Ailton Graça no papel-título se mostra a escolha perfeita. O ator abarca todos os maneirismos do personagem, e a interpretação da versão “civil”, o Antônio Carlos, não cai na armadilha de mantê-los, ainda que o bom humor esteja presente na maior parte do tempo. Mesmo não sendo tão parecido com o biografado, a composição de Ailton é tão acertada que não temos dificuldades de enxergar o personagem. Thawan Lucas fica com a tarefa de interpretar Carlinhos, a infância do protagonista, quando a missão é cativar o público no início da jornada. Já Yuri Marçal vive a fase jovem e militar.

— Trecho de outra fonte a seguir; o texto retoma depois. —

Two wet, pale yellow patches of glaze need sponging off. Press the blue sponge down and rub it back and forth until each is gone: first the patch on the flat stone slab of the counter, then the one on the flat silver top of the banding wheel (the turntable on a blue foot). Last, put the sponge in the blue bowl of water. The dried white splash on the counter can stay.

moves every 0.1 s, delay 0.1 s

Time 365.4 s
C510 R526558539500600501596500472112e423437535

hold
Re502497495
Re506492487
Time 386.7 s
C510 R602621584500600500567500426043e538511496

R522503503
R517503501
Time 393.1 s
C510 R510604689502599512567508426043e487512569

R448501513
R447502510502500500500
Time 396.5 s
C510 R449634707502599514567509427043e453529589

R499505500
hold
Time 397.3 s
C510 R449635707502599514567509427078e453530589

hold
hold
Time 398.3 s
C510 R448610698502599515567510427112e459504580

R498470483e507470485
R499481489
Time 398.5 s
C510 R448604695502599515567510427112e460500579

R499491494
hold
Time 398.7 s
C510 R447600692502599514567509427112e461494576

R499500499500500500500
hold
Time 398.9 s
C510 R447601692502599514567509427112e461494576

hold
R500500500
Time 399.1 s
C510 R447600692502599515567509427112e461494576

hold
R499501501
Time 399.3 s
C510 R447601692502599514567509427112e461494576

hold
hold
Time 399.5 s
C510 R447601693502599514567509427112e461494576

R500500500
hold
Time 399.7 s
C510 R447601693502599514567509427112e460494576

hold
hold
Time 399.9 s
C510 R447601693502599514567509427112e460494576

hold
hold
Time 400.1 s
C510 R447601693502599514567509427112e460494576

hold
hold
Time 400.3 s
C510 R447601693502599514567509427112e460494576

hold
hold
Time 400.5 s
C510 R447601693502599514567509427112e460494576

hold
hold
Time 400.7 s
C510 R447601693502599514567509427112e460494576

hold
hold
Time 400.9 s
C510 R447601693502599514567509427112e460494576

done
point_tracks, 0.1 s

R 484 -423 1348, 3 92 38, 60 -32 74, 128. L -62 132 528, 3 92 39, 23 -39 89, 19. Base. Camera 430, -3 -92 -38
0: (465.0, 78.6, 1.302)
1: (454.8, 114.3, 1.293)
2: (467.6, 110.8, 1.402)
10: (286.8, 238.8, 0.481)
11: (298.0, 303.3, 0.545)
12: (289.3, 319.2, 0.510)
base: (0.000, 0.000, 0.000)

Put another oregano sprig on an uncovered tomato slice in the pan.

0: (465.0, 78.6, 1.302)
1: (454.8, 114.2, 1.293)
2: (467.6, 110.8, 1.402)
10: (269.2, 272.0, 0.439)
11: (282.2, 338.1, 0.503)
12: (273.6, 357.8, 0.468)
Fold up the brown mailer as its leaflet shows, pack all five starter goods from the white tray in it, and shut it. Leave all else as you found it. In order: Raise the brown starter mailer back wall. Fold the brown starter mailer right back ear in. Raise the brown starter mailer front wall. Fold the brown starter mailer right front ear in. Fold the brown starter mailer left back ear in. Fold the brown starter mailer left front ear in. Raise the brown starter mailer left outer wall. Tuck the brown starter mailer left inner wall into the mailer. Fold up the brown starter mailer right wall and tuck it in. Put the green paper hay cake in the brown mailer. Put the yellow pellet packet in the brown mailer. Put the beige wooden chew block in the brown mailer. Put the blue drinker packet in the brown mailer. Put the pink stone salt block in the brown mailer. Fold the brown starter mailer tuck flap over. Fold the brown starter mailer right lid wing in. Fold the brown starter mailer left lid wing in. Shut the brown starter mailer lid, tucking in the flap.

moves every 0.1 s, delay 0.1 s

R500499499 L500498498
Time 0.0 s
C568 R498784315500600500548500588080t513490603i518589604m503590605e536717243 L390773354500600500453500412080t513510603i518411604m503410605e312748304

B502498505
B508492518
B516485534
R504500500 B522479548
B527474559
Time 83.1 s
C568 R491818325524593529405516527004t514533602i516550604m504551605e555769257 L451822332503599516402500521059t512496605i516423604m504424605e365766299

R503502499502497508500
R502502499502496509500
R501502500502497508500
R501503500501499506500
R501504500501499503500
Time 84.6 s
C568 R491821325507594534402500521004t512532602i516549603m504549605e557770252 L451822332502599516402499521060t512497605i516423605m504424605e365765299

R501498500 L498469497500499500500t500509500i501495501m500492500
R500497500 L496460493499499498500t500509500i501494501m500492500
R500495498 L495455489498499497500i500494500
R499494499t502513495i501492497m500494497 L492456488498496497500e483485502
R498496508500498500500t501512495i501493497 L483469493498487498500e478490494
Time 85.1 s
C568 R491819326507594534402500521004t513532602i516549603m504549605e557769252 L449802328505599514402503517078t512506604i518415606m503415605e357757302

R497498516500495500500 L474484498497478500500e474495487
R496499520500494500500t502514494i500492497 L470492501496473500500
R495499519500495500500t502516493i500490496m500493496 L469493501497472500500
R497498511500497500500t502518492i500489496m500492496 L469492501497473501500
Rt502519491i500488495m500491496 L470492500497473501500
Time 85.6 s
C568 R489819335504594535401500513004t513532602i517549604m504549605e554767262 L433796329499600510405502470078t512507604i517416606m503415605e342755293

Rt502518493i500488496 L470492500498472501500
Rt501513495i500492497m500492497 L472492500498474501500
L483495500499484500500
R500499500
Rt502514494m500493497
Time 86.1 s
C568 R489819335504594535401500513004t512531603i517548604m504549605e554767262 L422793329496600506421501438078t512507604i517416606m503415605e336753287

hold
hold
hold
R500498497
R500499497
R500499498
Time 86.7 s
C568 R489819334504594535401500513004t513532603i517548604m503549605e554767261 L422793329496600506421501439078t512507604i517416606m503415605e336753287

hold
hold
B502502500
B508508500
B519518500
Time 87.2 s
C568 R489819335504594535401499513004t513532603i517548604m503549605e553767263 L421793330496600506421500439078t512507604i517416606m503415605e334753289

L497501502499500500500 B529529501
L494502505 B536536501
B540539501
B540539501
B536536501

Figura central da história, Dona Malvina é bem defendida por Cacau Protásio, na fase mais jovem, e de maneira soberba por Neusa Borges. A mãe é a responsável pelo lado mais dramático, mas também imprime leveza e graça. Os coadjuvantes também brilham, como os companheiros de Originais e Dedé Santana, que dos Trapalhões é o que tem mais destaque, e tem uma composição meticulosa de Felipe Rocha. Figuras icônicas da cultura brasileira que tiveram papel fundamental na trajetória de Mussum também têm boa caracterização, como Elza Soares, Grande Otelo, que lhe deu o famoso apelido, e Chico Anysio.
Diretor estreante, Silvio Guindane – que começou como ator há 30 anos com o longa “Como Nascem os Anjos” (1996), de Murilo Salles – demonstra segurança e experiência, sobretudo na direção de atores. Seu intuito era de ir além de uma cinebiografia, retratando a vida do brasileiro típico, com sua relação com família, trabalho, enfrentando preconceito, altos e baixos para alcançar seus sonhos. A montagem de André Simões imprime um bom ritmo, adornado pela boa trilha de Max de Castro.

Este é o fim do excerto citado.